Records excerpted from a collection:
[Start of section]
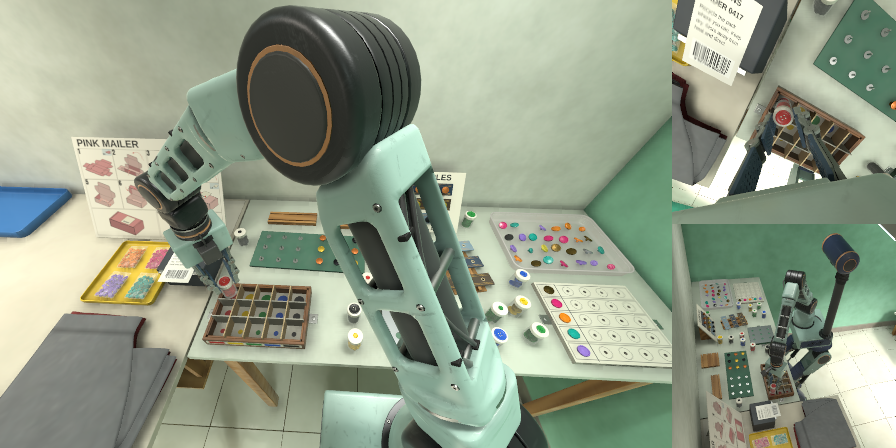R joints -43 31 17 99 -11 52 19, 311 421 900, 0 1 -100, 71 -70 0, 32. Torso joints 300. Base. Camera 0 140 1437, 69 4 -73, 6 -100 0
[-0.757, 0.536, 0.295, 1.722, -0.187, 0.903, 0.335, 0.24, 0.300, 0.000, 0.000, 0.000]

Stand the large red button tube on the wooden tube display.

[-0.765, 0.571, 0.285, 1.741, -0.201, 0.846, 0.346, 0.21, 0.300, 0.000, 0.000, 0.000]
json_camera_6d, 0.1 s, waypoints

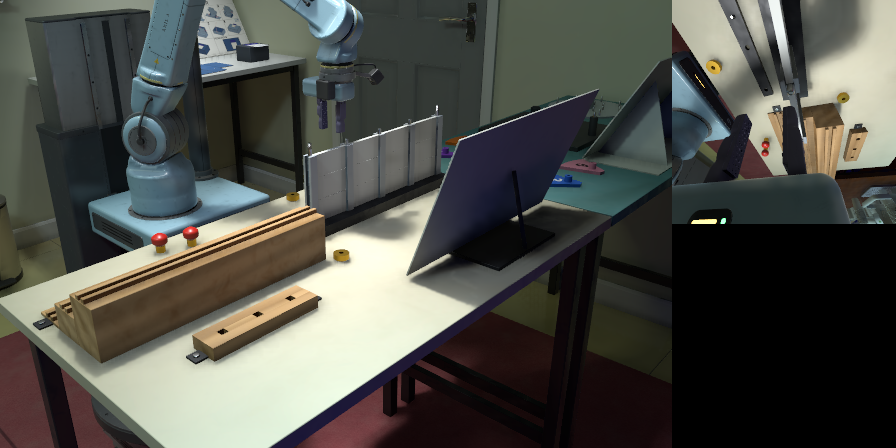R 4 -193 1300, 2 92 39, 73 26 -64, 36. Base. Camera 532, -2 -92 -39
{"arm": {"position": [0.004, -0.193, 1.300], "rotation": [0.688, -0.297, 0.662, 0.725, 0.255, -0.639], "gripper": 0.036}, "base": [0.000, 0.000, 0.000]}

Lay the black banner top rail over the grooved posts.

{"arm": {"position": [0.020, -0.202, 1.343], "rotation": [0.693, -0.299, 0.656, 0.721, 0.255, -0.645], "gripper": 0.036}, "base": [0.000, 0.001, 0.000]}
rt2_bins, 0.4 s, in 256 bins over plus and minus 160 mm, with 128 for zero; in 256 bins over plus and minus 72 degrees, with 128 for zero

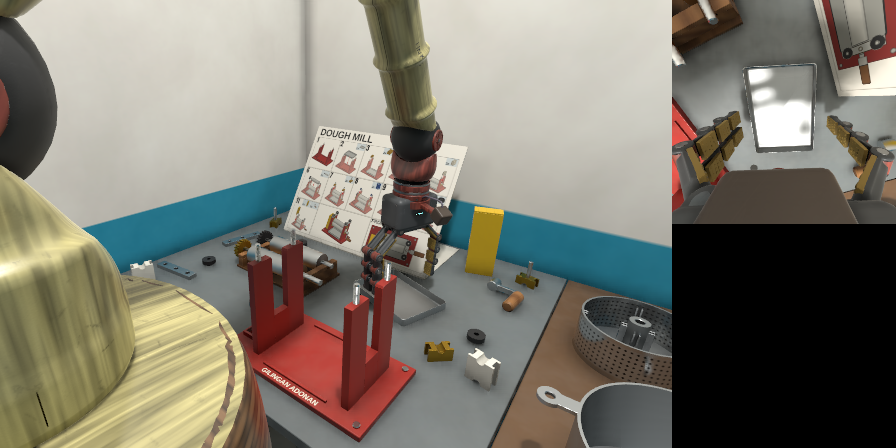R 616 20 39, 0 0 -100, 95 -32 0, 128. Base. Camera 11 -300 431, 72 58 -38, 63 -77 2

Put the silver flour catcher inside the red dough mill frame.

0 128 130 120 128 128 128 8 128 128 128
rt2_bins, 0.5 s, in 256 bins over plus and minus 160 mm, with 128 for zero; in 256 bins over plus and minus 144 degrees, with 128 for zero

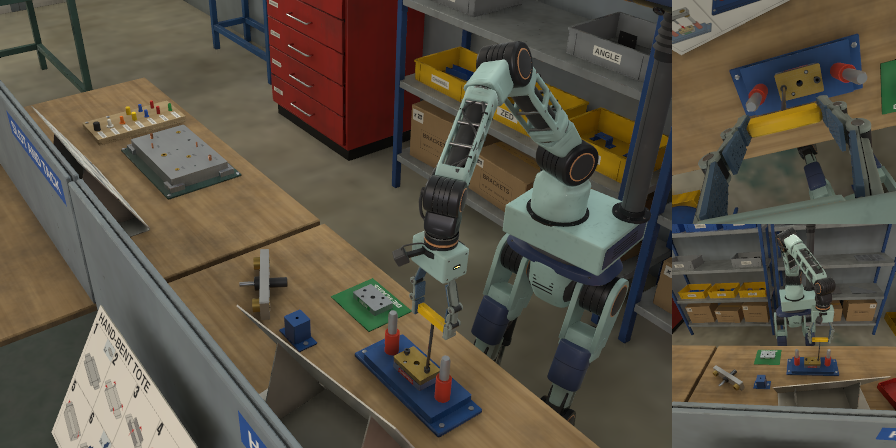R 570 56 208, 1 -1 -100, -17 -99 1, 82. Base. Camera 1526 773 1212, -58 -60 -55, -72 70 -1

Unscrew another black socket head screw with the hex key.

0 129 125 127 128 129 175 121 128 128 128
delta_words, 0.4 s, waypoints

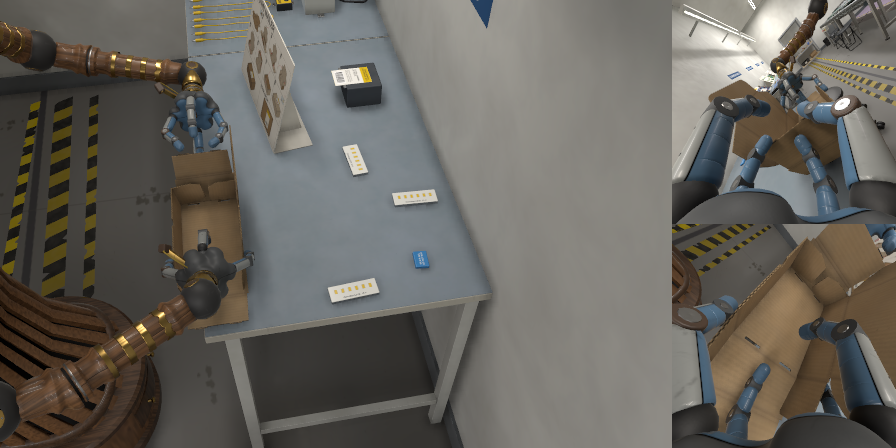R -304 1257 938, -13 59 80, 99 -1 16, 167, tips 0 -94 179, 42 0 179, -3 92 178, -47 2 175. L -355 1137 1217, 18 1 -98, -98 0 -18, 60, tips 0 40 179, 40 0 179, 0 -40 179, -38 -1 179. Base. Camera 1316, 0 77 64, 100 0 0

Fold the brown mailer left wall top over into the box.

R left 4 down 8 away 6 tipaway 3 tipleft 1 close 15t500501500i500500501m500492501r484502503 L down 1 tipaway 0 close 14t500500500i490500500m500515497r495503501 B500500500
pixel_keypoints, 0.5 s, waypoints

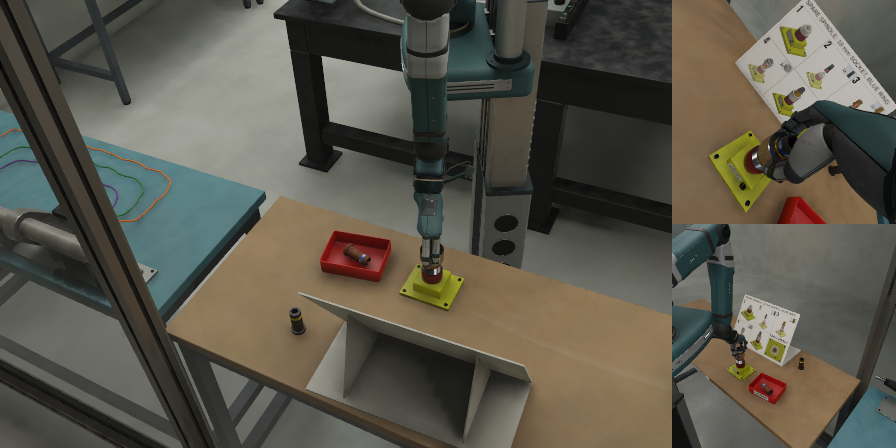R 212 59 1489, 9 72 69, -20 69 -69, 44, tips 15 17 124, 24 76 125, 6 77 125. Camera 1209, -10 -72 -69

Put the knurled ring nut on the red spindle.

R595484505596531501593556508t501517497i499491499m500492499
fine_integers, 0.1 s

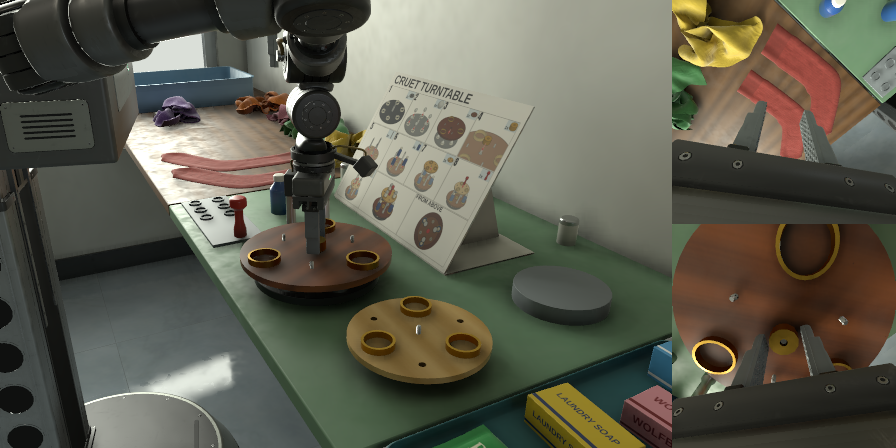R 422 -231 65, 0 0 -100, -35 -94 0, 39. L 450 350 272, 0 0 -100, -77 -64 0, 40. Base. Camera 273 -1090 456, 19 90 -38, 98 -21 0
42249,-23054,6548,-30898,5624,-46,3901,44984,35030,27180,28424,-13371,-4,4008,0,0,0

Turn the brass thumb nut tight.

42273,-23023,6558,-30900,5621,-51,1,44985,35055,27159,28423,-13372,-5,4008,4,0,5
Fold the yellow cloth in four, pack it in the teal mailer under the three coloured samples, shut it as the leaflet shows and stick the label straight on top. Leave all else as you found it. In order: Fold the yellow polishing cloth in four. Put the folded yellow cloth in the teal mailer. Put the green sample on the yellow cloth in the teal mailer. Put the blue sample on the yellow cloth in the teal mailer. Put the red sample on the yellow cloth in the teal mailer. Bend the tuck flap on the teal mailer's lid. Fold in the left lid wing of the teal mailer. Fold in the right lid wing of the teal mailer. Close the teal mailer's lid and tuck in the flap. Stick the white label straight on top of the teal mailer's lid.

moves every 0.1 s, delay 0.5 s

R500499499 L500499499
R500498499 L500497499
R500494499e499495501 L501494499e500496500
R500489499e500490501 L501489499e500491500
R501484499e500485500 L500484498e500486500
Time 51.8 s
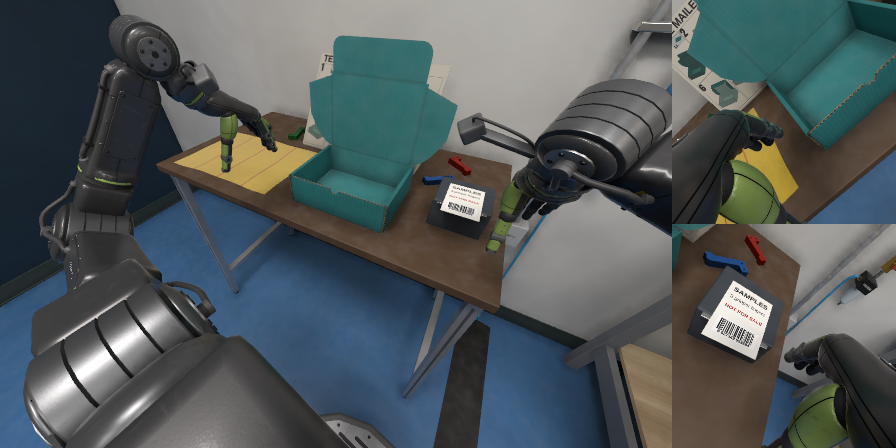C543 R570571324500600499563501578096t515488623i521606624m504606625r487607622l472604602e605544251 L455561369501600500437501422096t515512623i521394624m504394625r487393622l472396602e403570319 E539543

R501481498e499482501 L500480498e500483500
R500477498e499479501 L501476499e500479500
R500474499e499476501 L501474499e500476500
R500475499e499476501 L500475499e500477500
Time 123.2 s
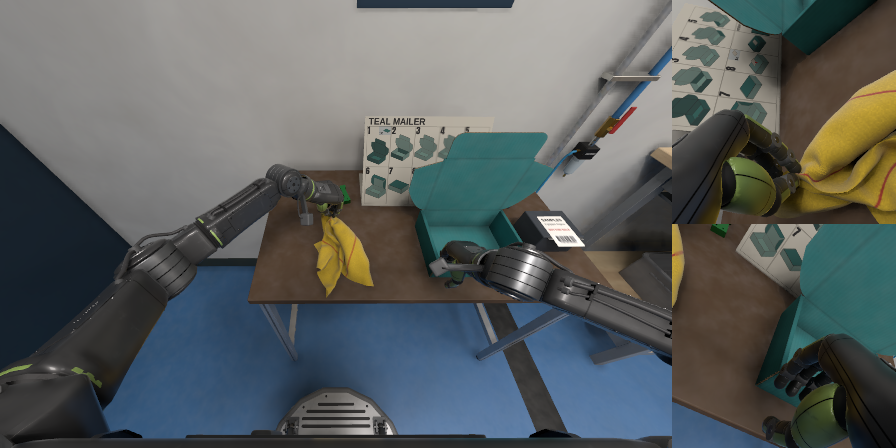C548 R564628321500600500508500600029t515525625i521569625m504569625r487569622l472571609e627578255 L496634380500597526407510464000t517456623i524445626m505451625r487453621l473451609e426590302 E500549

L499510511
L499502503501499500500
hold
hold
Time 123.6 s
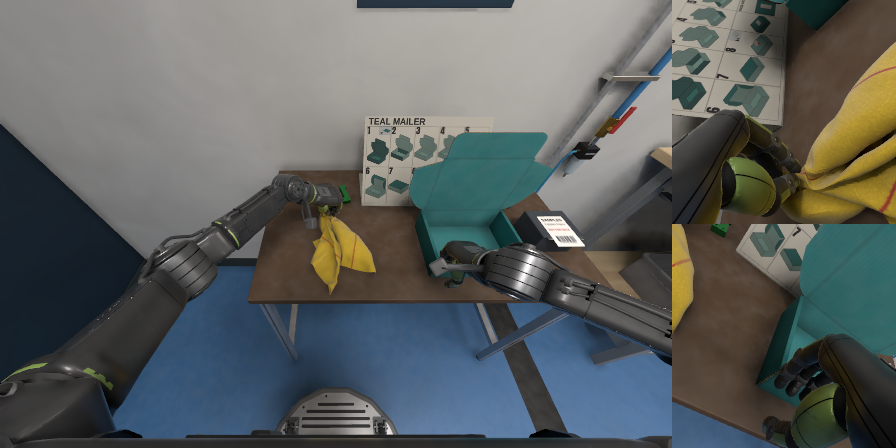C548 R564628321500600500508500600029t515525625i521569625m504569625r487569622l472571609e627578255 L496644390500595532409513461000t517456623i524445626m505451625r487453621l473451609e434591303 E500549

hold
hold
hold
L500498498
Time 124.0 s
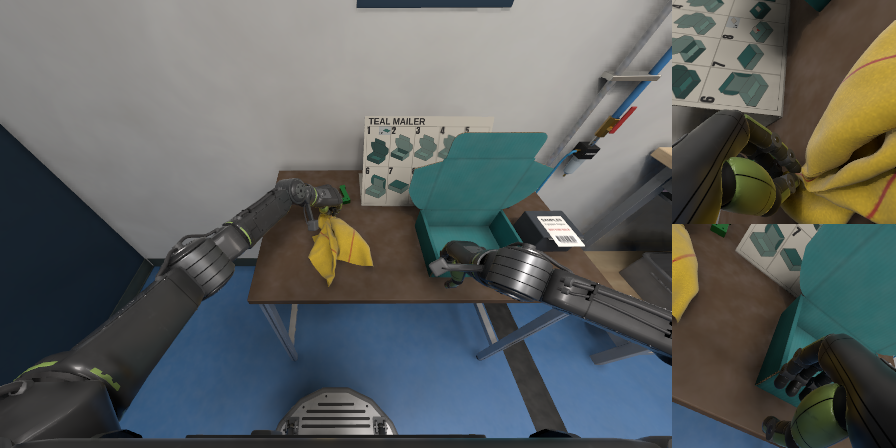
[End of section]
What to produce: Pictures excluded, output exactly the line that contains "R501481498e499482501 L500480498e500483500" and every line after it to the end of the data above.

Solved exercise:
R501481498e499482501 L500480498e500483500
R500477498e499479501 L501476499e500479500
R500474499e499476501 L501474499e500476500
R500475499e499476501 L500475499e500477500
Time 123.2 s
C548 R564628321500600500508500600029t515525625i521569625m504569625r487569622l472571609e627578255 L496634380500597526407510464000t517456623i524445626m505451625r487453621l473451609e426590302 E500549

L499510511
L499502503501499500500
hold
hold
Time 123.6 s
C548 R564628321500600500508500600029t515525625i521569625m504569625r487569622l472571609e627578255 L496644390500595532409513461000t517456623i524445626m505451625r487453621l473451609e434591303 E500549

hold
hold
hold
L500498498
Time 124.0 s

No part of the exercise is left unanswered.